Donnerstag, 17. August 2006

FPÖ oder BZÖ? Ministerrat beschließt am Montag Besetzung der Bundes-Wahlbehörde

  • Beide Parteien haben Vertreter für freien Sitz genannt
  • Noch keine Entscheidung über Listenplatz und Namen

Die Bundesregierung wird am Montag kommender Woche die Zusammensetzung der Bundeswahlbehörde beschließen. Das teilte das Büro des Bundeskanzlers mit. Die Entscheidung, ob die von der FPÖ nominierte Anwärterin oder der vom BZÖ nominierte Kandidat Sitz und Stimme in diesem Gremium erhält, sei noch keine Entscheidung über die Vergabe der Listenplätze oder die Zulassung von Parteinamen, hieß es.

Sowohl FPÖ als auch BZÖ sehen sich als Nachfolgepartei jener FPÖ, die bei der letzten Nationalratswahl im Jahr 2002 angetreten ist. Daher wollen beide in der Wahlbehörde vertreten sein und auf dem Wahlzettel den dritten Listenplatz.

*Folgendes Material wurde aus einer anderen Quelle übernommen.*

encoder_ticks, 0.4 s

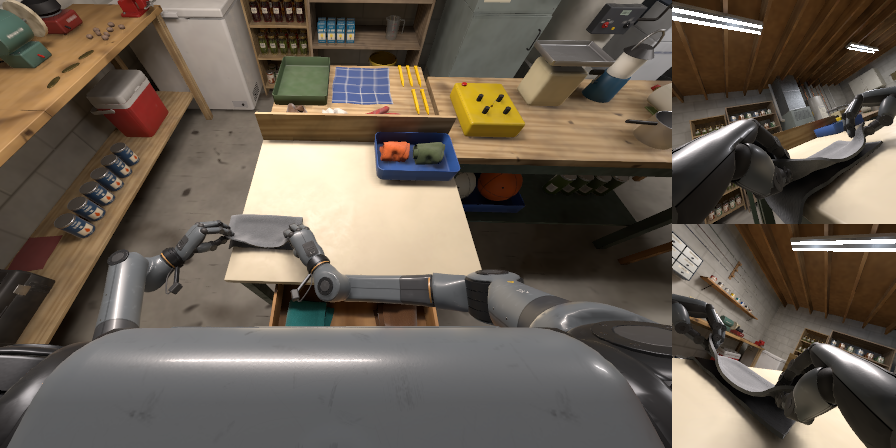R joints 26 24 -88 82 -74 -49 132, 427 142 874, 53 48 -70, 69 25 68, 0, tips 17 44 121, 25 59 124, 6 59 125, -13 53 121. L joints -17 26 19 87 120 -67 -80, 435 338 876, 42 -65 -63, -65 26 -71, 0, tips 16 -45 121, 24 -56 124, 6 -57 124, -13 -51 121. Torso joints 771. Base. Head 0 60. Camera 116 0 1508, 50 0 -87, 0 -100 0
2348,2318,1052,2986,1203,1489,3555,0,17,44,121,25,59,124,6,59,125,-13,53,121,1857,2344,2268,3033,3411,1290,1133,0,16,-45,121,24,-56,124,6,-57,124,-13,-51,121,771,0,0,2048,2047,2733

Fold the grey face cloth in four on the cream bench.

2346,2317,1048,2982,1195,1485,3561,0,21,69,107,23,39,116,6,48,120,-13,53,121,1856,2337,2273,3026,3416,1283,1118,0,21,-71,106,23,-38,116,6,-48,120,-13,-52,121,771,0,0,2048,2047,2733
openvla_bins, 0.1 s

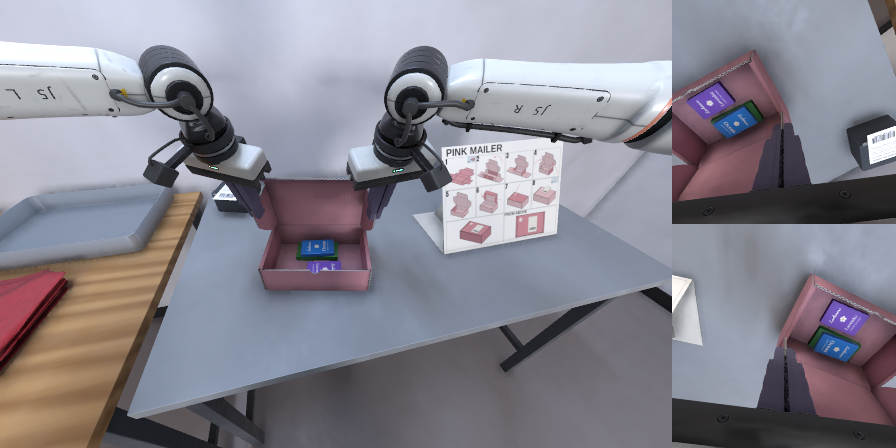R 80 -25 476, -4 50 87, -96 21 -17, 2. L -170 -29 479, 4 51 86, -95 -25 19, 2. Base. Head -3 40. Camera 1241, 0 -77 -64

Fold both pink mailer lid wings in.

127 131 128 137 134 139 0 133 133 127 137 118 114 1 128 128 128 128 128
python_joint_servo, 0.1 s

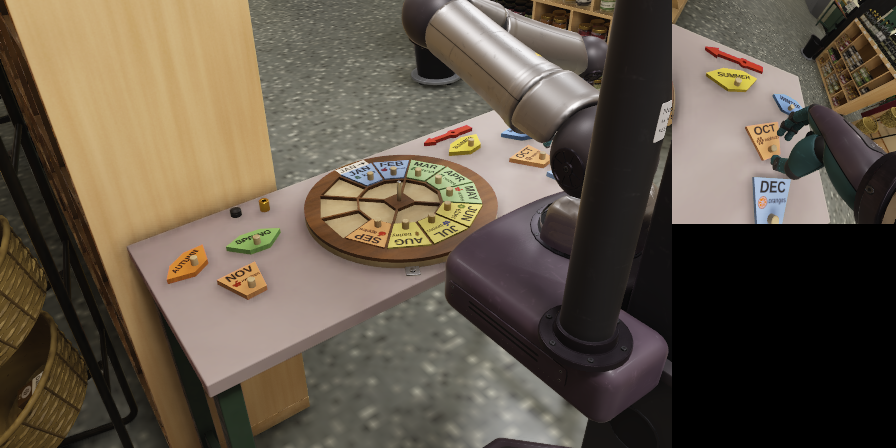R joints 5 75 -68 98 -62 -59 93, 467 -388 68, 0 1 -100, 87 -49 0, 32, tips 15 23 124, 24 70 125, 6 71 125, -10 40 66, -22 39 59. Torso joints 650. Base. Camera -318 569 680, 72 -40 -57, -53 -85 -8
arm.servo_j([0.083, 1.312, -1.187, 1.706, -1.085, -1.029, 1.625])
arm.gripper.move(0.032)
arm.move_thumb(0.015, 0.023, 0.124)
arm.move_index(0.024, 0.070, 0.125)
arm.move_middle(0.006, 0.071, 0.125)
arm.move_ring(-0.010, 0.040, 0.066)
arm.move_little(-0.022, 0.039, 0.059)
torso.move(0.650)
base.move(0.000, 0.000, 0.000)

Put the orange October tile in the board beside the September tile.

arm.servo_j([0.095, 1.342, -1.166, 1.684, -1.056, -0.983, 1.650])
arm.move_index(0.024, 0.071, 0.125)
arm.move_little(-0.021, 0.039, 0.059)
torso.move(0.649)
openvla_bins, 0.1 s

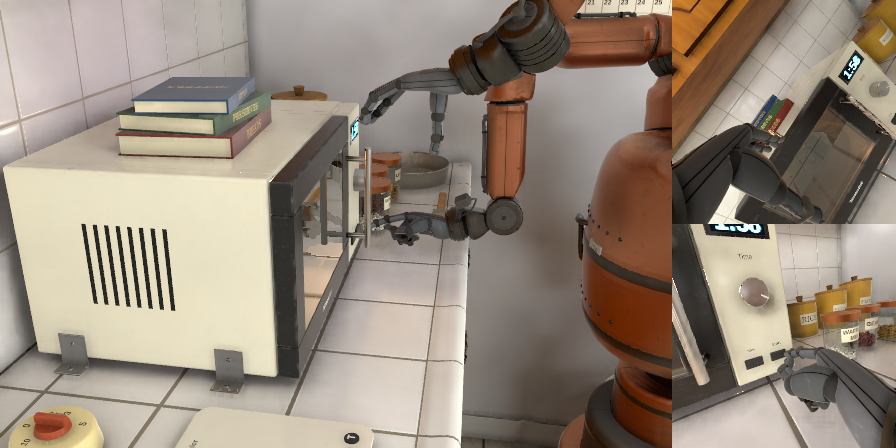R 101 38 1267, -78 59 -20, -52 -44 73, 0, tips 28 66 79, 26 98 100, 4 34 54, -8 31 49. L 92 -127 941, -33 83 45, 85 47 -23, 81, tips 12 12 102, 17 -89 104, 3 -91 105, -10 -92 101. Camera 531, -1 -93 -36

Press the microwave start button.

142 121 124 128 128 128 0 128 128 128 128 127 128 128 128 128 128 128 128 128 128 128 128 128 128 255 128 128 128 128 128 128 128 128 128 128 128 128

Über die Reihung am Wahlzettel wird die Bundeswahlbehörde ebenso zu entscheiden haben, wie über den Namensstreit, nachdem das BZÖ mit der Bezeichnung "Die Freiheitlichen - Liste Peter Westenthaler - BZÖ" antreten will, was von der FPÖ - der "Freiheitlichen Partei Österreichs" - vehement abgelehnt wird.

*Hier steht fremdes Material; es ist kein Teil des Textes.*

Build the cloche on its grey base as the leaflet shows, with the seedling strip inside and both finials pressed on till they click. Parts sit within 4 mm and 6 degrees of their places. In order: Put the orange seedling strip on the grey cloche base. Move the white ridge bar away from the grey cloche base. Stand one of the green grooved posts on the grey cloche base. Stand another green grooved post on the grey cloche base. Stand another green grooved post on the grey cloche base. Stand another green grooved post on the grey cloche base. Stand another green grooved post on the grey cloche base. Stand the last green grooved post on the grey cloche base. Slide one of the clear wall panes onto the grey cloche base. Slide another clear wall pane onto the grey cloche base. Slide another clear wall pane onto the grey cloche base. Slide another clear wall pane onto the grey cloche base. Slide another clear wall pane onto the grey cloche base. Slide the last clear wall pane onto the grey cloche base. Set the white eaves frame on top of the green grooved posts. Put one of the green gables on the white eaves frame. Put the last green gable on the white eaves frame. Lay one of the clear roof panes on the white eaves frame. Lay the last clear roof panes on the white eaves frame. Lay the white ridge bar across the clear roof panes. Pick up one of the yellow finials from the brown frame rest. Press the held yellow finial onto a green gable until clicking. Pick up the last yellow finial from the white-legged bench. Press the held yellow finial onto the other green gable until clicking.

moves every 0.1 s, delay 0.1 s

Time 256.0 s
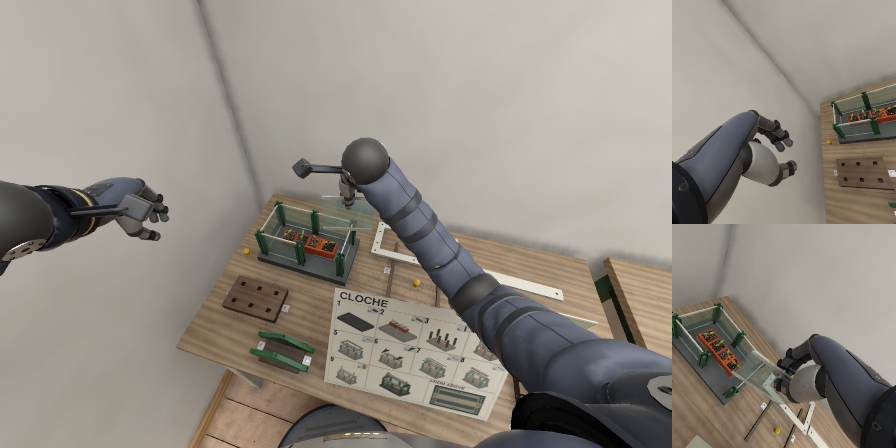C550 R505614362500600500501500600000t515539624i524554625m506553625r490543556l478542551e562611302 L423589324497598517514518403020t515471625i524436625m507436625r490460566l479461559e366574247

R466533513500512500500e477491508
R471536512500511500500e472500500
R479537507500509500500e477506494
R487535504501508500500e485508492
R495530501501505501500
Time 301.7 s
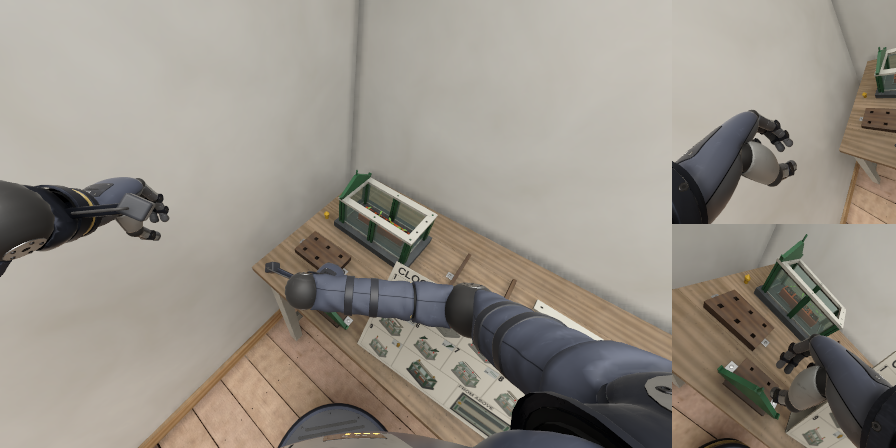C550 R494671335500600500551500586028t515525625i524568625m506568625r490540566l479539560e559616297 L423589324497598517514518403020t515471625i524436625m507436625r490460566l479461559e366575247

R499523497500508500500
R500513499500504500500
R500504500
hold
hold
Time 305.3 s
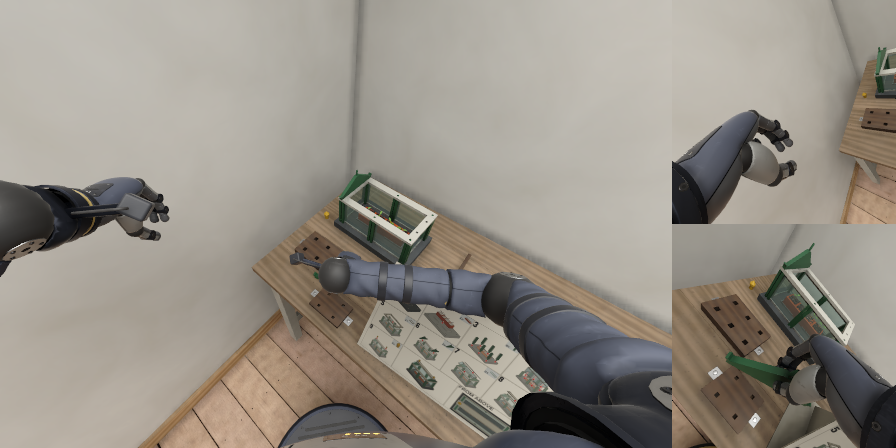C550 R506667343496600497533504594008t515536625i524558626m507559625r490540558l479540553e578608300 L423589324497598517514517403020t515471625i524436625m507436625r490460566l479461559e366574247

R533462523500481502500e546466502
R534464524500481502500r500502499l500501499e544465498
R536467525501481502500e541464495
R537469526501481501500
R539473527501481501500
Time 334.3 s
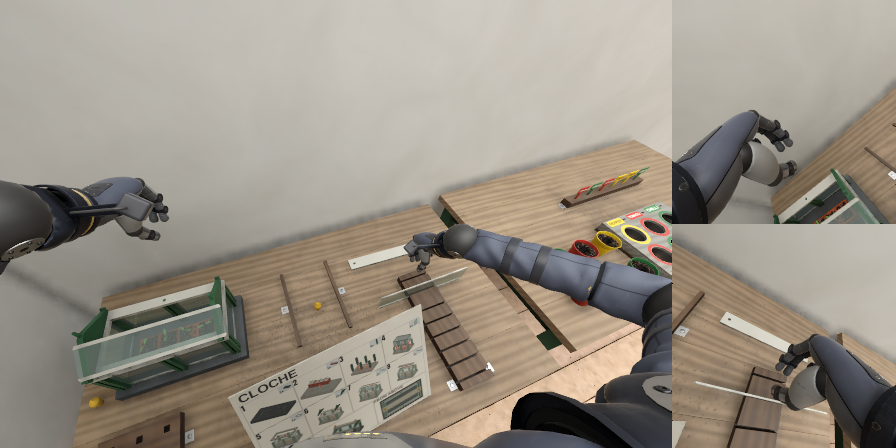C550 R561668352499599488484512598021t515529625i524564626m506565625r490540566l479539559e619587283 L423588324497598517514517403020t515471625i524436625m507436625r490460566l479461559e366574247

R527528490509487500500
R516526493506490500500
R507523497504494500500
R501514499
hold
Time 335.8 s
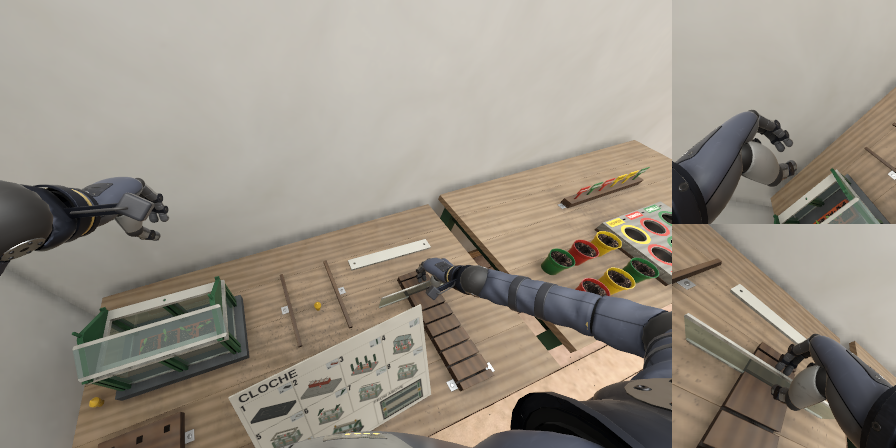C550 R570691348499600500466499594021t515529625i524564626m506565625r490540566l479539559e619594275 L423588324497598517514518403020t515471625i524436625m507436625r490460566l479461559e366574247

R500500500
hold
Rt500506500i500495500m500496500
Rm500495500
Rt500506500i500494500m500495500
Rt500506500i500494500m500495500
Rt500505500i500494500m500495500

Die FPÖ hat die Abgeordnete Barbara Rosenkranz nominiert, das BZÖ den Wiener BZÖ-Chef Günther Barnet. Die Bundeswahlbehörde setzt sich aus zwölf Personen zusammen. Leiterin ist die Innenministerin. Die ÖVP entsendet vier, die SPÖ drei, Grüne und FPÖ je einen Beisitzer, außerdem gibt es zwei Richter.

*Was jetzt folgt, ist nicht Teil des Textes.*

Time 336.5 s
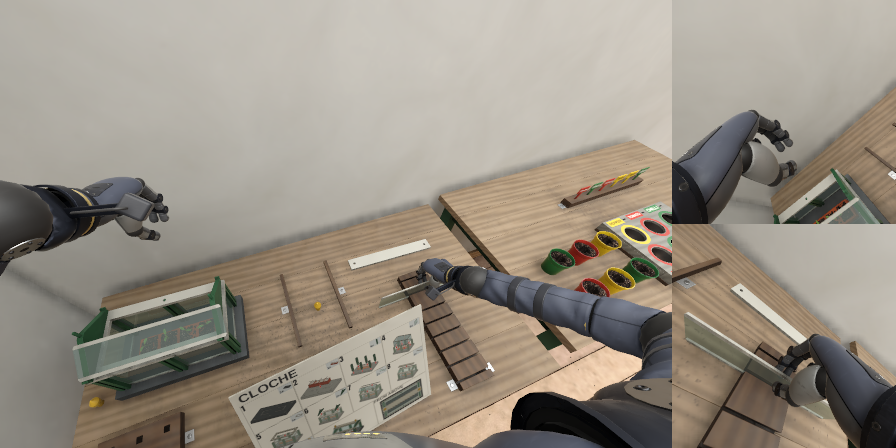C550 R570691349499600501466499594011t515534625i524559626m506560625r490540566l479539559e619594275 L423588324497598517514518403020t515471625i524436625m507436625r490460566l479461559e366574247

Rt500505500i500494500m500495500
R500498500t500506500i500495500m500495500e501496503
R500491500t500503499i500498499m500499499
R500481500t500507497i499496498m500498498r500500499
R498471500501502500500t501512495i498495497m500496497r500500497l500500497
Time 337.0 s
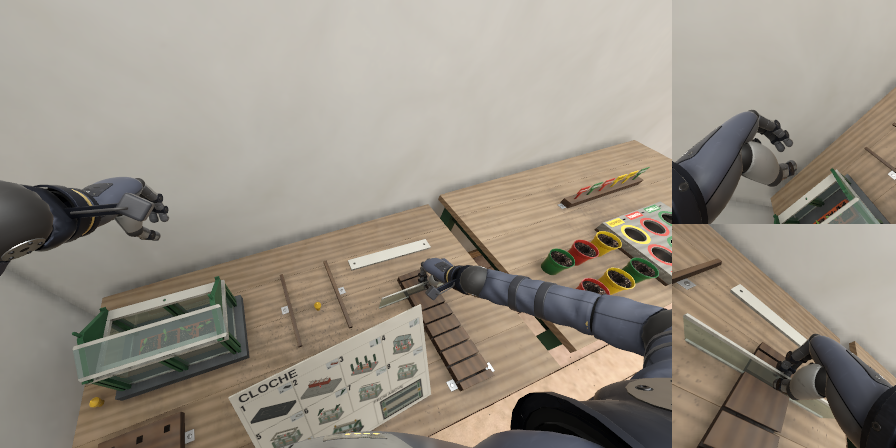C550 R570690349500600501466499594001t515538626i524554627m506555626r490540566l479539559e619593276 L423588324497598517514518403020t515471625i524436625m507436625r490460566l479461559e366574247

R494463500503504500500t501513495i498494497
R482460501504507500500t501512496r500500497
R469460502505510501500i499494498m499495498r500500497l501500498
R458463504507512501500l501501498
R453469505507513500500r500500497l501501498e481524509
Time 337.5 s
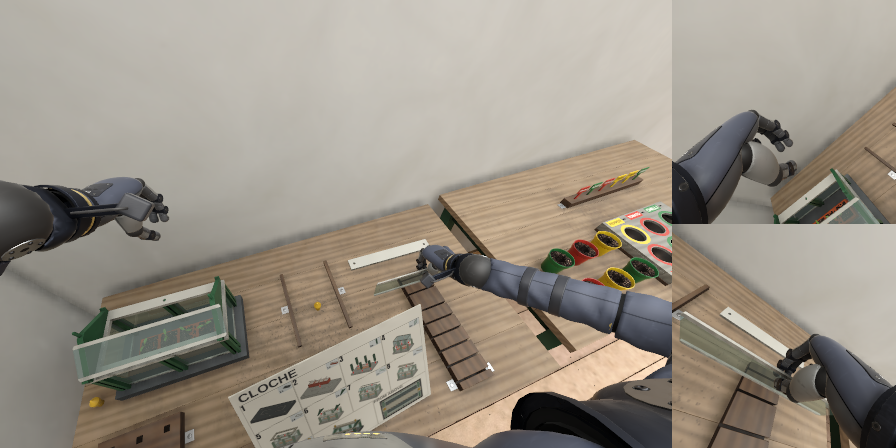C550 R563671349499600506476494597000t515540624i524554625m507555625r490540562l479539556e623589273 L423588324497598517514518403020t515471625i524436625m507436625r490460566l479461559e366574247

Der Ministerrat am Montag beginnt vor Mittag. Einziger Tagesordnungspunkt ist die Zusammensetzung der Bundeswahlbehörde. Es wird kein Pressefoyer geben, so das Büro des Bundeskanzlers. Auch soll es an diesem Tag keinen Zutritt für Journalisten in das Bundeskanzleramt geben.